Comparision of Different Dose of Neostigmine at Advanced Decurarization
Status:
Completed
Trial end date:
2009-11-01
Target enrollment:
Participant gender:
Summary
Neuromuscular blockers (NMB) are currently used in anesthesia. Residual paralysis (RP) due to
NMB is responsible for respiratory disorders after extubation. Neuromuscular blockade is
monitored by train-of-four (TOF) stimulation at the adductor pollicis. To exclude a RP a
mechanomyographic TOF ratio of 0.9 is mandatory. But mecanomyography is not available in
clinical routine. Acceleromyography is the most currently monitoring available in daily
practice but it has been proved that an acceloromyographic (AMG) TOF ratio of 1.0 is
necessary to exclude a RP. The incidence of RP in recovery room is underestimated. So to
perform a safe extubation, reversal of the neuromuscular blockade is necessary when an AMG
TOF ratio has not reached 1.0. Reversal of neuromuscular blockade is achieved with
neostigmine.

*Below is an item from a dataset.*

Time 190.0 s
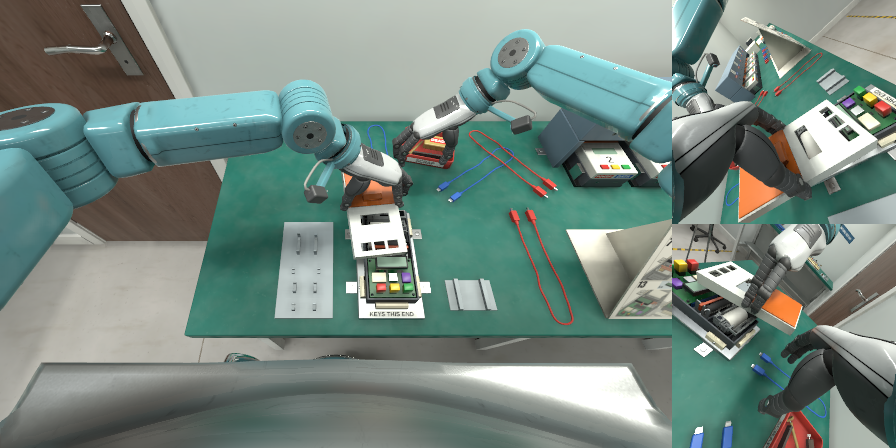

The recommended dose is 0.04 mg/kg. The administration of neostigmine causes
parasympathomimetic effects which has to be reversed with atropine. When neuromuscular
blockade is light (AMG TOF ratio of 0.4 which corresponds to the absence of fade at the
visual evaluation of the TOF), a low dose of neostigmine might be sufficient with less side
effects expected. The goal of the study is to compare the delay between a light neuromuscular
block and an AMG TOF ratio of 1.0 for three neostigmine regimens of neostigmine 0.04, 0.02,
0.01 mg/kg with atropine respectively 0.02, 0.01, 0.005 mg/kg and a placebo.